A little operations background for the non ATC readers—there are defined regions of airspace in high altitude (above FL240, and usually above FL310) which can be delegated to DoD authorities for the purpose of ACM (air combat maneuver) exercises or GCI (ground controlled intercept) practice. One such area at ZJX was called Tarheel, as a large portion of it was over North Carolina, although we had a good chunk of it, too, over northern South Carolina.
When we released it, it was under the control of NORAD (North American Air Defense Command), and they had a callsign, but I no longer remember what it was—remember, I’ve been gone for >40 years. Much of our interaction was in concert with the SCANG (South Carolina Air National Guard) operating F-102s out of MMT, near CAE. We would get a call from BasOps (Base Operations) with a flight plan for usually two, sometimes more, F-102s off MMT to operate in Tarheel. When they departed, the CAE sector climbed them to FL230, handed them off to High, who climbed them to (typically) FL350, and then hand them off to NORAD.
After the exercise was done (an hour, or less, usually) NORAD would call CAE High, handoff the Deuces (controller talk for F-102s), and switch them over, usually at or descending to FL350. When they came on frequency it was customary to ask them if they wanted an enroute descent (radar guidance all the way back to base) or if they wanted to descend out of APC (as we called it, then, hence the parenthetical in the title) and cancel IFR. So long as the MMT weather (and general weather—that is, no overcast underneath them) was decent, they more often than not, elected to cancel out of APC.

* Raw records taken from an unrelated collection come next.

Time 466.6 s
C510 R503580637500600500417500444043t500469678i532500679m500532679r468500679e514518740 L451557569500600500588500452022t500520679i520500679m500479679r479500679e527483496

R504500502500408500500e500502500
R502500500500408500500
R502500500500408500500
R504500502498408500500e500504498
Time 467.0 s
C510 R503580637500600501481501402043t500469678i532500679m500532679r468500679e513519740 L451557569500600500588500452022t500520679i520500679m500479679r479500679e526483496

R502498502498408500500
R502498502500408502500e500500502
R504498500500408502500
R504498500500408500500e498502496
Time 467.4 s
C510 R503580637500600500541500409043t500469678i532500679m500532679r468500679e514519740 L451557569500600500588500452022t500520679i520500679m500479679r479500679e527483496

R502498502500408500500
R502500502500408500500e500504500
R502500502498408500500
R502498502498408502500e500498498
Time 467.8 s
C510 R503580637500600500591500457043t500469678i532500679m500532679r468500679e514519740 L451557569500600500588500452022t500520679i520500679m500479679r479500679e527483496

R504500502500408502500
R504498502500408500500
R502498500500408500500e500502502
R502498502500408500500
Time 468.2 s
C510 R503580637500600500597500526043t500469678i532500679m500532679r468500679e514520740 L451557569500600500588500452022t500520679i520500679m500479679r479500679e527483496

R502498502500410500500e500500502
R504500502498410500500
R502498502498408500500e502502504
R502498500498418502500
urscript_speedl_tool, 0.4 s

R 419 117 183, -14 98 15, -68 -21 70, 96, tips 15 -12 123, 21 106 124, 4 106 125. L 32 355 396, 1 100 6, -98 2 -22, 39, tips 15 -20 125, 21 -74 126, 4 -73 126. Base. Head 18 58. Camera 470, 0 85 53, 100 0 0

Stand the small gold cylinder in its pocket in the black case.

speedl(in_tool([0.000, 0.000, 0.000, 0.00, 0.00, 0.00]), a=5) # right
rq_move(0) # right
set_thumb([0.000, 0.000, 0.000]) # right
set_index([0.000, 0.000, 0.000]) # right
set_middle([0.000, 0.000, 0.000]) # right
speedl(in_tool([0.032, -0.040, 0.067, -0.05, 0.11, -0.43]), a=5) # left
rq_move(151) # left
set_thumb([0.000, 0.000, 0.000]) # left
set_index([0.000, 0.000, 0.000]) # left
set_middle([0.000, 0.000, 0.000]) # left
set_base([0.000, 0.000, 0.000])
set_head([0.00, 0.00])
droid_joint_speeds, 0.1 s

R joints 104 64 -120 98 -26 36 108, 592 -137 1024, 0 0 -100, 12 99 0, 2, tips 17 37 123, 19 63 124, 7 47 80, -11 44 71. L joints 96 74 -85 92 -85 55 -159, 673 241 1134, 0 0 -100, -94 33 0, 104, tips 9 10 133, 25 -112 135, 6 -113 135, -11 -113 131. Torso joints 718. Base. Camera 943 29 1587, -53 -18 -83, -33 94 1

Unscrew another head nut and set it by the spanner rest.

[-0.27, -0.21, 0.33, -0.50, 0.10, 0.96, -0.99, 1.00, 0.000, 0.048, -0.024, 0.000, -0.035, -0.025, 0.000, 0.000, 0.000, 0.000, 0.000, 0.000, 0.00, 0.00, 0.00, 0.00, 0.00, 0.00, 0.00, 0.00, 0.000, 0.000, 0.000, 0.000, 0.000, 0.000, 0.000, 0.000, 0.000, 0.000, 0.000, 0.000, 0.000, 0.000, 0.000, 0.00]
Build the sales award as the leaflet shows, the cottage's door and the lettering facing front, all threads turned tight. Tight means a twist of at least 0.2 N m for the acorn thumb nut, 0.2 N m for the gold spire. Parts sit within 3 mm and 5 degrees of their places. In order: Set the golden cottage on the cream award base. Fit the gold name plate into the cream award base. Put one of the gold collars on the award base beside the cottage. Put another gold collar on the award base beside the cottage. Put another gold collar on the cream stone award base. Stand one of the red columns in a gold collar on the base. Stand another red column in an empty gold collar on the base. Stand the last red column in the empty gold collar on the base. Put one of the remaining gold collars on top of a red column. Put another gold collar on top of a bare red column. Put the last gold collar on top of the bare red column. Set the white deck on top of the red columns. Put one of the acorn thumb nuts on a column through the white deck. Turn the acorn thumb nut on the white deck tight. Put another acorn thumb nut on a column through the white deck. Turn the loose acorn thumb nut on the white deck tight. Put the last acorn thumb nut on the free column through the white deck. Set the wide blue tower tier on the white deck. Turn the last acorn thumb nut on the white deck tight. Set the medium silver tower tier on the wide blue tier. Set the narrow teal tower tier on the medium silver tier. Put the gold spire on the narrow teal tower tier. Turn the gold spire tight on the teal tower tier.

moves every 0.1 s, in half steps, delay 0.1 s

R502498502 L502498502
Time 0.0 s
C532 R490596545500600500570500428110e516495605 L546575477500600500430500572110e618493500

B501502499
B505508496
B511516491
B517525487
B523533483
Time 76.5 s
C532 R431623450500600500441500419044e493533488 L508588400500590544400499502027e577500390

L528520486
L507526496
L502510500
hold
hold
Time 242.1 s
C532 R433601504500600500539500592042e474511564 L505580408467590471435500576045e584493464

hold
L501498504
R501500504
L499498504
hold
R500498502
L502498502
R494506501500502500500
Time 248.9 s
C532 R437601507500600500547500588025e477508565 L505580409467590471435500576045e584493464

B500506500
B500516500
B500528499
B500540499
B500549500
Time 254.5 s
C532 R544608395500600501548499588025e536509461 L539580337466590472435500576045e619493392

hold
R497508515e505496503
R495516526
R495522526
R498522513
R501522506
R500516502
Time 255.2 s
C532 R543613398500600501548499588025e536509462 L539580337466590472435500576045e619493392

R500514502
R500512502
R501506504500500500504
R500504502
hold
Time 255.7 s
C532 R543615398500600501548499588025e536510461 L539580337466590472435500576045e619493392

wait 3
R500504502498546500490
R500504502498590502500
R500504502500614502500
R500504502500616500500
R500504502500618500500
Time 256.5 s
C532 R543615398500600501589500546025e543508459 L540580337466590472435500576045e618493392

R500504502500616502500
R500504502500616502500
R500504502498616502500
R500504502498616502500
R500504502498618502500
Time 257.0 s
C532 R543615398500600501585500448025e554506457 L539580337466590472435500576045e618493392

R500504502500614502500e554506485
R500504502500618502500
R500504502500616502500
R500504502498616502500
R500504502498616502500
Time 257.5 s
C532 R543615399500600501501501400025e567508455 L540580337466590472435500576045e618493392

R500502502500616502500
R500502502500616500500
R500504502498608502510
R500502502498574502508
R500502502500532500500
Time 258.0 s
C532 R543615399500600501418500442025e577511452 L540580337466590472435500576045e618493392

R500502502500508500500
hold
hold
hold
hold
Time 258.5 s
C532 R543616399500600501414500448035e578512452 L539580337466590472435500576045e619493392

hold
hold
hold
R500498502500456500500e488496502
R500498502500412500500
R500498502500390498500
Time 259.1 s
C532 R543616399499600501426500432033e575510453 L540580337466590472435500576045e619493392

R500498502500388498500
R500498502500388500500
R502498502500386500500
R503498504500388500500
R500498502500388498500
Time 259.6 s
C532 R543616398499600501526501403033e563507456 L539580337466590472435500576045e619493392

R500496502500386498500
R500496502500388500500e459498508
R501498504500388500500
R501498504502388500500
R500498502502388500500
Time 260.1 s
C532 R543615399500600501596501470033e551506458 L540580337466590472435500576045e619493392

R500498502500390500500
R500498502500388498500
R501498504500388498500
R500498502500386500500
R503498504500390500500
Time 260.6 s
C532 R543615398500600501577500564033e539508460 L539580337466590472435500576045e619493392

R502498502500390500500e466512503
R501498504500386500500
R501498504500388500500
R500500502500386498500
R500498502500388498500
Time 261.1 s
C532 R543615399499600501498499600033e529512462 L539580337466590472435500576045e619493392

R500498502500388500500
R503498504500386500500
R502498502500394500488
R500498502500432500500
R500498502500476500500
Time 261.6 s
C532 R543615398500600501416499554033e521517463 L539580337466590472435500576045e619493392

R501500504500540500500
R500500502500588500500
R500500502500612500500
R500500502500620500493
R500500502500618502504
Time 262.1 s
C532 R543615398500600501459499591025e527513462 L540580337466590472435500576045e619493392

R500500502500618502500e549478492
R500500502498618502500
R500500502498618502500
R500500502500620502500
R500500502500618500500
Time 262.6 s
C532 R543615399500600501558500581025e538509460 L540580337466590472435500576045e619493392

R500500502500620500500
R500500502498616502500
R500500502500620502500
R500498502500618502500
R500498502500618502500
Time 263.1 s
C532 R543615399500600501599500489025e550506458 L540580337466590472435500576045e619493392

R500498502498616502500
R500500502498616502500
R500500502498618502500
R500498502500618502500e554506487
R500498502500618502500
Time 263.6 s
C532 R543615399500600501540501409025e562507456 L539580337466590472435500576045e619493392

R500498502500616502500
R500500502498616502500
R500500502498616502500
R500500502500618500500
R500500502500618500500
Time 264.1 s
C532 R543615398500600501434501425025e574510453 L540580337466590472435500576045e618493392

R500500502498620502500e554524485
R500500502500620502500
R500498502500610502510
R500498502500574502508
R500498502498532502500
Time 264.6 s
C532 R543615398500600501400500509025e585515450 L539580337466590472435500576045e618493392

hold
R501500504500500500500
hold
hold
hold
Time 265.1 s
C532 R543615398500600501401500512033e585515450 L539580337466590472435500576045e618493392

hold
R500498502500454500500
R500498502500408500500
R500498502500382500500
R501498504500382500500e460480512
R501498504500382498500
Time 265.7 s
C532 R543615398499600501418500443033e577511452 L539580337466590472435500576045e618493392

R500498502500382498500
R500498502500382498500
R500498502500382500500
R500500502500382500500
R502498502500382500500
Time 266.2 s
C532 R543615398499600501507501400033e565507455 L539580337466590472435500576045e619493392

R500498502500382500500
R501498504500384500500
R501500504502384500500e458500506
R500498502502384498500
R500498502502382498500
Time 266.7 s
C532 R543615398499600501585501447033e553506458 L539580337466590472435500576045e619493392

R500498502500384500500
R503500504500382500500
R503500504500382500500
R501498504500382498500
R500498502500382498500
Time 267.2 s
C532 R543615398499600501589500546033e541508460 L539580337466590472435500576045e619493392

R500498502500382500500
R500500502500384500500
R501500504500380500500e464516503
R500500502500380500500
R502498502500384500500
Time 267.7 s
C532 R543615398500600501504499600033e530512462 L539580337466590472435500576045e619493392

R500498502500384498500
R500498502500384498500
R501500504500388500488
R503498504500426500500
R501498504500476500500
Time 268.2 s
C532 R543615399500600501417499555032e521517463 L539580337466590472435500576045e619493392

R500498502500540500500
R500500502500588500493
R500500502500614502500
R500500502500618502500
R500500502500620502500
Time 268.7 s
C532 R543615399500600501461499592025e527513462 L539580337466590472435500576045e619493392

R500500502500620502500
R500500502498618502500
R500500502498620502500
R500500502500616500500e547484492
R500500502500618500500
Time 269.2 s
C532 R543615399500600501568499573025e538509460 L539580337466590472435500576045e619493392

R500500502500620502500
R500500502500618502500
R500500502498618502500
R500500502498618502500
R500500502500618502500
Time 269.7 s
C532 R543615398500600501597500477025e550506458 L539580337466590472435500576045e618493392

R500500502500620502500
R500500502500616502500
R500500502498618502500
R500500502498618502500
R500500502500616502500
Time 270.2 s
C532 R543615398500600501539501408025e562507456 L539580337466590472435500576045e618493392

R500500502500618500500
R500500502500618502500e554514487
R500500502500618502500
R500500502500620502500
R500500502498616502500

So, we’d clear them down to FL240 and aim them generally toward MMT, and ask them to report leaving FL240 and canceling IFR. Because airplanes are airplanes, whether IFR or VFR (a concept, unfortunately lost on weaker controllers), I would always point out the fast movers to Low Altitude so they’d have an idea what/who they were.
So, that’s how I know that lowering PCA from FL240 to FL180 was done partially sometime before 1968, but not nationwide before roughly 1973. 1973, because I was gone by February, and it hadn’t happened in ZJX yet. This also, pretty much concludes the story of PCA. It’s no longer called that, anyway. In the great airspace reclass in 1993, it became known as Class A or Alpha Airspace. Positive control, nonetheless—every airplane on a clearance.